9 factors that determines the elasticity of demand


1. Nature of goods:

Elasticity of demand depends on the nature of goods. The elasticity of demand for a commodity depends upon the necessity of it for a human life. Goods may be necessary for human life, comfort or luxurious. Necessary goods are extremely essential so the demand for these goods-is inelastic.

But the consumption of comfort and luxury goods enhances man’s efficiency and social prestige. So their consumption is less important and can be very well postponed. Thus the elasticity of demand for such commodities is elastic.


2. Availability of substitutes:

The demand for a commodity having perfect substitute is relatively more elastic. If a flood gives the same pleasure and satisfaction in place of the consumption of another commodity, it is called a substitute commodity. A substitute may be close and remote.

Close substitute has got more elastic demand and remote substitute has less elastic demand. Tea and coffee are substitute commodities. Both can be used in absence of another. Thus the demand for tea and coffee is elastic.

3. Alternative use:


The demand for those goods having more than one use is said to be elastic. In other words goods having alternative uses are elastic. All the uses are not of same importance. As the commodities are put to certain less urgent needs or uses as a result of fall in price their demand raises. People use those commodities for certain urgent use in response to a rise in price.

For example electricity can be used for a number of purposes like heating, lighting, cooking, cooling etc. If the electricity hill increases people utilise electricity for certain important urgent purpose and if the bill falls people use electricity for a number of other unimportant uses. Thus the demand for electricity is elastic.

4. Possibility of postponing consumption:

The demand for those goods whose consumption can be postponed for sometime is said to be elastic. On the other hand if the commodities cannot be postponed and need to be fulfilled the demand for them is in elastic.
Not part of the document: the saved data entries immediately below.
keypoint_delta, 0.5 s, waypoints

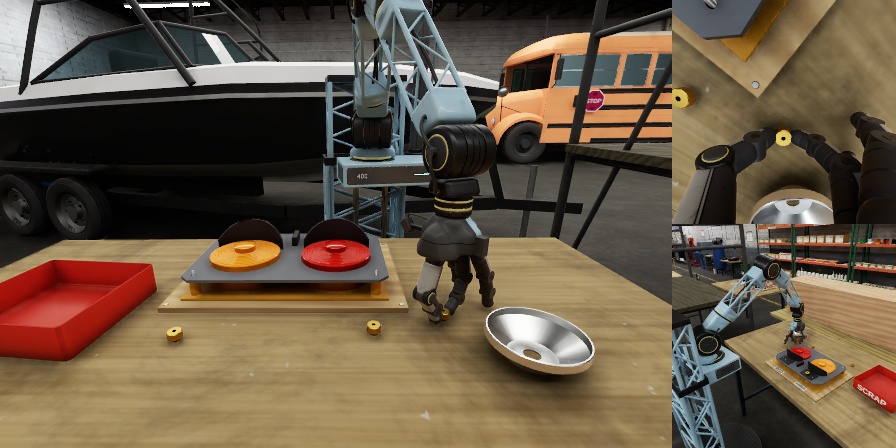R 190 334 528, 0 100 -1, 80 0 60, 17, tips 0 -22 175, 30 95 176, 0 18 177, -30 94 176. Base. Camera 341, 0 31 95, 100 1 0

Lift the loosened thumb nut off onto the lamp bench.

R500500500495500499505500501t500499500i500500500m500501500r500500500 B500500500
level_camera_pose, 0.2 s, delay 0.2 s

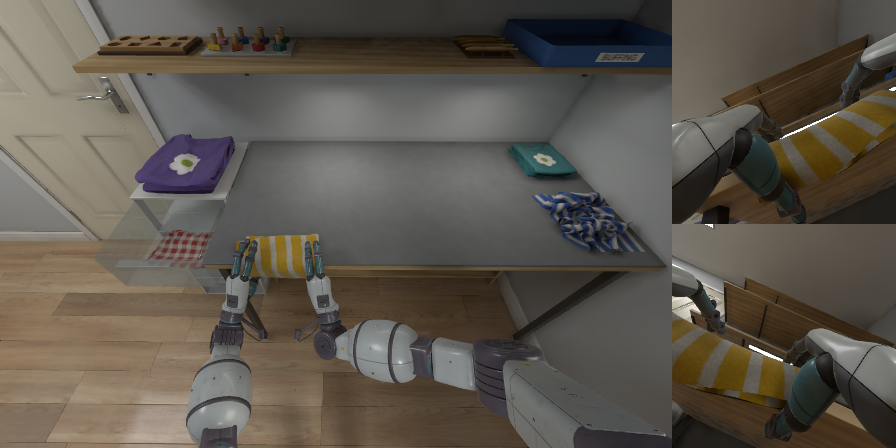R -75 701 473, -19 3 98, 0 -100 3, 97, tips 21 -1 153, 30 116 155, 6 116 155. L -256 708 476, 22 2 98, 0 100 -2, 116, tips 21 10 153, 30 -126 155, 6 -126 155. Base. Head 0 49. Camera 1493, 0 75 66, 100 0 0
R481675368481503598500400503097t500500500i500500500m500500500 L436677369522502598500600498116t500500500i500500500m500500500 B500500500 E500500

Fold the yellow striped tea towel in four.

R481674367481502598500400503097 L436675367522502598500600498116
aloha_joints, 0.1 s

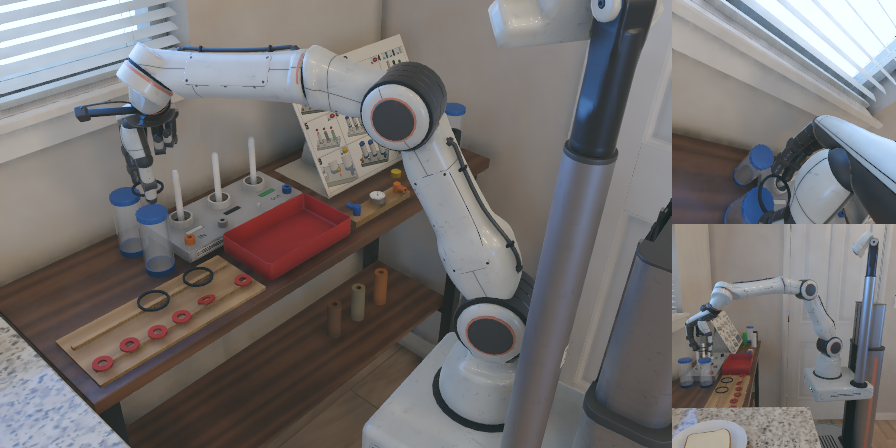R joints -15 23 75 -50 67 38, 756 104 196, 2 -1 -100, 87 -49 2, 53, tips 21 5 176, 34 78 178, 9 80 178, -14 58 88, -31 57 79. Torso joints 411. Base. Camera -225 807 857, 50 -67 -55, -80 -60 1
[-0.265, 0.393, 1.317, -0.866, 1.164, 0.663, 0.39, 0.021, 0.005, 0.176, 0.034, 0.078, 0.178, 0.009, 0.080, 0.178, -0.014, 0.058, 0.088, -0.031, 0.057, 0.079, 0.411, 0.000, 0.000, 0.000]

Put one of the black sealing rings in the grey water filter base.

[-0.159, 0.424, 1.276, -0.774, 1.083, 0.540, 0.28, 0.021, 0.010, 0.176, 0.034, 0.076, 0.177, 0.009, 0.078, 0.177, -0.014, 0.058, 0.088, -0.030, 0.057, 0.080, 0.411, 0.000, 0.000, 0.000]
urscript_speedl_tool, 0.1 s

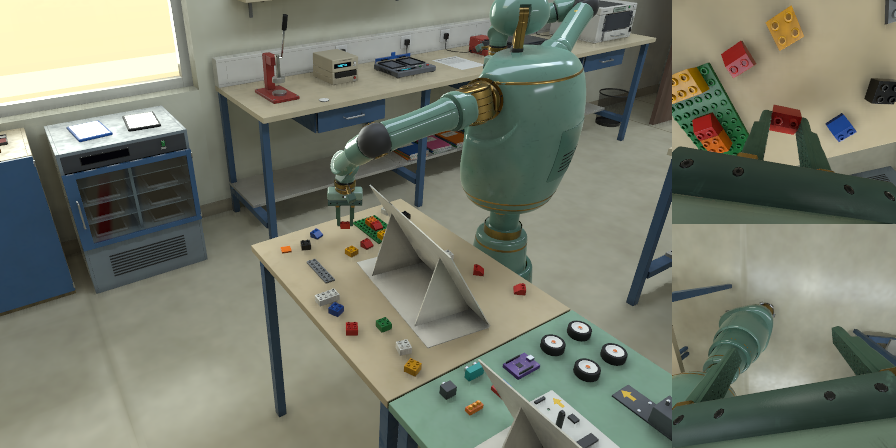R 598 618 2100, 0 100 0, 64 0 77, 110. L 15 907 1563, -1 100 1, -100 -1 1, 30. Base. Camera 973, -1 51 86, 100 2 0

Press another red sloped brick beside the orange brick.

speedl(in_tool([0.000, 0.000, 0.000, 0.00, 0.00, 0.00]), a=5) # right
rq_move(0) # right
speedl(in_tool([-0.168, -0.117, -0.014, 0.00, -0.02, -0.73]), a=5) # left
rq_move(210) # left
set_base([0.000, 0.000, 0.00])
Medicine for a patient, books for a student and milk for a child cannot be postponed. They are to be satisfied first. That is why the demand for those commodities is in elastic.

5. Proportion of income spent:

Elasticity of demand also depends on the proportion of income spent on different goods. The demand for those goods on which a negligible amount of the total income of the consumer is spent is said to be inelastic.
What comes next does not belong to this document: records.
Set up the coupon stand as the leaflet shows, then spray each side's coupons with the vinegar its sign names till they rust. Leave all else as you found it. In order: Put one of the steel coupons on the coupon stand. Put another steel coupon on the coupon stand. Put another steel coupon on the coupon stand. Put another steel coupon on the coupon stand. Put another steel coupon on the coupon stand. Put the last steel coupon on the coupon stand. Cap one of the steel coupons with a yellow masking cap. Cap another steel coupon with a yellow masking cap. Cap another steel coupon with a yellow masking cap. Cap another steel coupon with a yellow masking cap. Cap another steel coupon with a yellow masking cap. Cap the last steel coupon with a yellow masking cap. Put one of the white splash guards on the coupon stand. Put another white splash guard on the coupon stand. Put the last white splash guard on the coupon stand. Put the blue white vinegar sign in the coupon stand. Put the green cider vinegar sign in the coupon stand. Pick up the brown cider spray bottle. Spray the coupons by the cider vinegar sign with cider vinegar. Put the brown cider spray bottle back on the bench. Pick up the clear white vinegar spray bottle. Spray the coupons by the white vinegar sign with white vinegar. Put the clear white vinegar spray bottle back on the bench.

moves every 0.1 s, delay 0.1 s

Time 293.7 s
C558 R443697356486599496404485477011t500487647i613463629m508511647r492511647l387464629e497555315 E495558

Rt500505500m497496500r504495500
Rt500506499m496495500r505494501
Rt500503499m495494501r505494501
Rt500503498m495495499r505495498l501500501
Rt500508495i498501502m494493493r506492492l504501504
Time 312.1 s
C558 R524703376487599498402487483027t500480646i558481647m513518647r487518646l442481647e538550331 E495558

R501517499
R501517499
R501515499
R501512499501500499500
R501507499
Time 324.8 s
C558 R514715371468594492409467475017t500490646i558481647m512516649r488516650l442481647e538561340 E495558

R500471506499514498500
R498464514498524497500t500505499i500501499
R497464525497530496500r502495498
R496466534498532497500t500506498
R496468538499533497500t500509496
Salt, edible oil, match box, soap etc account for a very negligible amount of the consumer income. That is why their demand is inelastic.


6. Price-level:

The demand for high priced commodities is elastic. On the other hand the low priced goods is said to have inelastic demand. High priced commodities are luxurious goods and low priced goods are necessaries. Luxurious goods are mainly consumed by the people of high income brackets. For example if the price of a colour TV falls from Rs 15000 to Rs 5000 the price comes to the reach of the people who were unable to buy at the old price.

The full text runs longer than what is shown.